Dec 11, 2025 [ Moodys ]- Recent regulatory developments have introduced sweeping sanctions targeting the energy sector, which can have far-reaching consequences for global supply chains.
The latest EU sanctions package, its nineteenth targeting Russia, alongside similar measures from the US and UK, underscores a significant effort to try to restrict trade with major energy companies and their subsidiaries. These actions are reshaping logistics, compliance requirements, and geopolitical dynamics.
To adapt to meet evolving challenges, leading energy companies are investing in predictive analytics, digital compliance tools, and diversified networks to meet logistical needs. AI-powered platforms for example can now dynamically scan thousands of data points to help flag sanctioned entities, optimize routes, and model the cost and compliance impact of rerouting.
For example, after the EU’s 19th sanctions package in October 2025, indirect sanctions exposure, also referred to as sanctions by extension, became a key risk; even compliant shippers faced higher reinsurance rates, as well as reduced vessel availability and available tonnage. Insurance premiums can rise in relation to indirect sanctions risks as they cause uncertainty and compliance complexity, and they can also elevate the risk of compliance failures. Insurers and reinsurers may therefore price in the possibility of penalties under strict liability regimes.
Companies who invested early in digital risk monitoring and set up alternative corridors and suppliers that mitigated sanctions risks have been better positioned to reduce delays and cut insurance premiums. Sanctions apply to entities designated on a list, which can include tankers or other vessels used to transport oil and gas, as well as subsidiaries of sanctioned entities, which could include sanctioned refineries. Entities that are sanctioned by extension may create a complex compliance landscape, with ownership and control rules varying by jurisdiction.

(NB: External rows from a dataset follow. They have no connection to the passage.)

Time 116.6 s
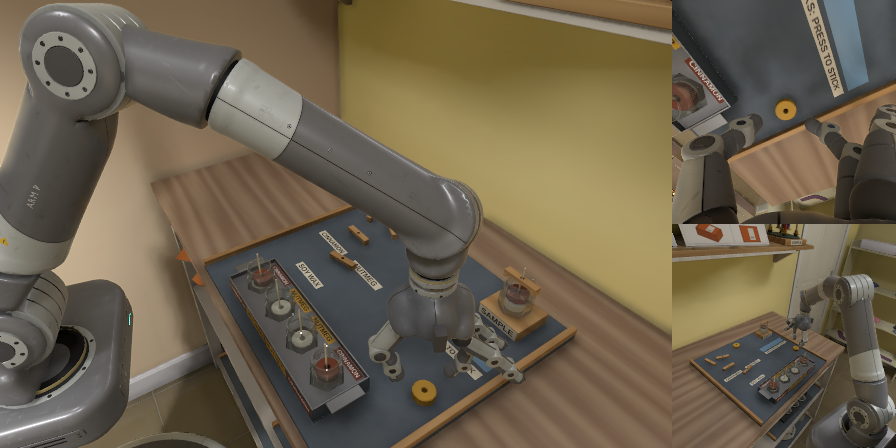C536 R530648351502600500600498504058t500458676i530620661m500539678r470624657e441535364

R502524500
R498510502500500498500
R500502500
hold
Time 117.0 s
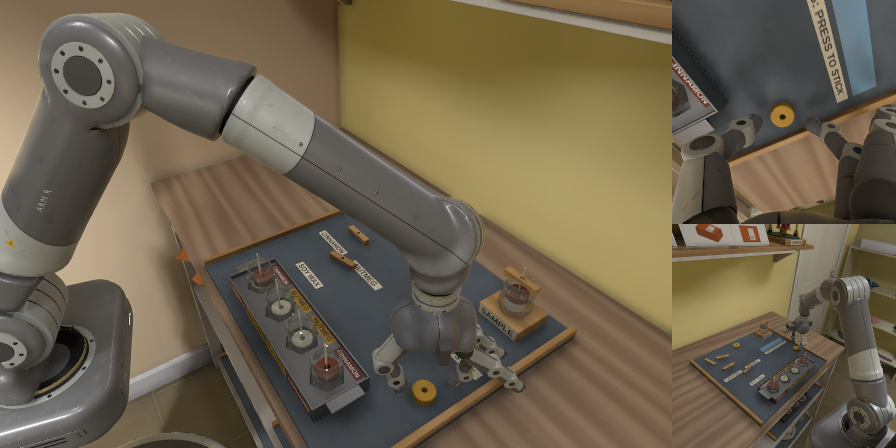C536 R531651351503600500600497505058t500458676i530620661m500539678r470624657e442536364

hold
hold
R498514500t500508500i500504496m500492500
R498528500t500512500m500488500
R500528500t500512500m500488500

For example, determining whether an entity is sanctioned by extension often requires aggregating ownership percentages and applying calculations to understand ownership thresholds. Manual checks of beneficial ownership and control can be impractical, if not impossible in this context, making technology-driven solutions all the more important.
This sample diagram shows an organization sanctioned and all those sanctioned by extension that can radiate out from a single entity at its center. It illustrates the scope of potential risk exposure for any organization doing business—buying, selling, financing, insuring—across a complex, global third-party network. Looking ahead, these new sanctions and their possible effects on insurance, banking, and logistics may require energy firms to investigate with extreme care who they are doing business with, as well as having granular traceability for shipments.

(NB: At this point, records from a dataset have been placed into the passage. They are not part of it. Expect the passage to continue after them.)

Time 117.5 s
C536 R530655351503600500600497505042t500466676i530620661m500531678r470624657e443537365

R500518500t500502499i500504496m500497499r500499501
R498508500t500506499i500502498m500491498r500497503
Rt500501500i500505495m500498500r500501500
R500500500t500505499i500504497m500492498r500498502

Failure to comply could mean heavy fines, reputational damage, or even a risk of being sanctioned themselves. Coupled with ongoing regulatory developments, like the EU Deforestation Regulation and Corporate Sustainability Reporting Directive, compliance teams have much to contend with.
Energy companies who thrive in this landscape may be those who treat sanctions and regulation not as barriers, but as catalysts for improvement and adaptation, leveraging data, analytics, and resources to secure supplies and manage risk.

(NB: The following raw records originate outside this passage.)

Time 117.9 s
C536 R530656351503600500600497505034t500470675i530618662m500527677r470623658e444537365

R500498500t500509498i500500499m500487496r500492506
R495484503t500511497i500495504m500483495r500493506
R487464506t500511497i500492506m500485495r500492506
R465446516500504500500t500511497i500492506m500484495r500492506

Sanctions applicable to the energy sector are likely to continue reshaping global supply chains, introducing compliance challenges as well as new risks. Organizations can however leverage technology to navigate risks posed by third-party suppliers, partners, and vendors in their business network.
Technology, powered by data and analytics, can help create a picture of who is sanctioned, of ownership and control, and of financial health, to help maintain resilience. As sanctions persist, automation, adaptability, and proactive risk management could be critical to sustaining operational continuity across the energy sector.